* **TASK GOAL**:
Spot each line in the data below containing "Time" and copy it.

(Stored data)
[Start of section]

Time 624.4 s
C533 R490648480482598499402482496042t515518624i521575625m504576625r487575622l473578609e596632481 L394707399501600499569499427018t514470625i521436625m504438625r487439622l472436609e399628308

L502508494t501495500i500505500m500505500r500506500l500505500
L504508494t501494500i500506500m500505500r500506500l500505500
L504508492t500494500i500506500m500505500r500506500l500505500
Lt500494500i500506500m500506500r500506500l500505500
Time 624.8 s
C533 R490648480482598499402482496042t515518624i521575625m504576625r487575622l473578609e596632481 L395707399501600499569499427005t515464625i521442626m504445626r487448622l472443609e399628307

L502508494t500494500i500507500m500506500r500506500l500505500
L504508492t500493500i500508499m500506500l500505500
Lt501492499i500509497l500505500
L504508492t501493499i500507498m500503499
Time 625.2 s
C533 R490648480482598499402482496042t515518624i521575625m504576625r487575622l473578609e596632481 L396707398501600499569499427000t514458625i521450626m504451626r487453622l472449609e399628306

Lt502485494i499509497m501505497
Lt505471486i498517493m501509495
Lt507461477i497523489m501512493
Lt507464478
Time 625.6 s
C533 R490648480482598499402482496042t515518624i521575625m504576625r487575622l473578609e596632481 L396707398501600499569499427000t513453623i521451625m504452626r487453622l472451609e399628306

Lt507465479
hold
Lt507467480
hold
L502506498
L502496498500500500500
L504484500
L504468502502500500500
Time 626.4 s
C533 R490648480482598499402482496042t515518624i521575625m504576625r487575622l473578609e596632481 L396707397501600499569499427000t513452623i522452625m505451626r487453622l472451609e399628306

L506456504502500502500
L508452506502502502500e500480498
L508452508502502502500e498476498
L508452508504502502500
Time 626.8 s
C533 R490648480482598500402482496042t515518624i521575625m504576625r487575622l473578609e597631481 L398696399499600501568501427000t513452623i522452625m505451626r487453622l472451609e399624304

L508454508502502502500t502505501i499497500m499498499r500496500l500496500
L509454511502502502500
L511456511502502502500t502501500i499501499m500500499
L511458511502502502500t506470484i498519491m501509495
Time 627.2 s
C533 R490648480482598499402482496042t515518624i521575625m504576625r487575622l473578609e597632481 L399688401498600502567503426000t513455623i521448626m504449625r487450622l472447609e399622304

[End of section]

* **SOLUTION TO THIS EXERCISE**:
Time 624.4 s
Time 624.8 s
Time 625.2 s
Time 625.6 s
Time 626.4 s
Time 626.8 s
Time 627.2 s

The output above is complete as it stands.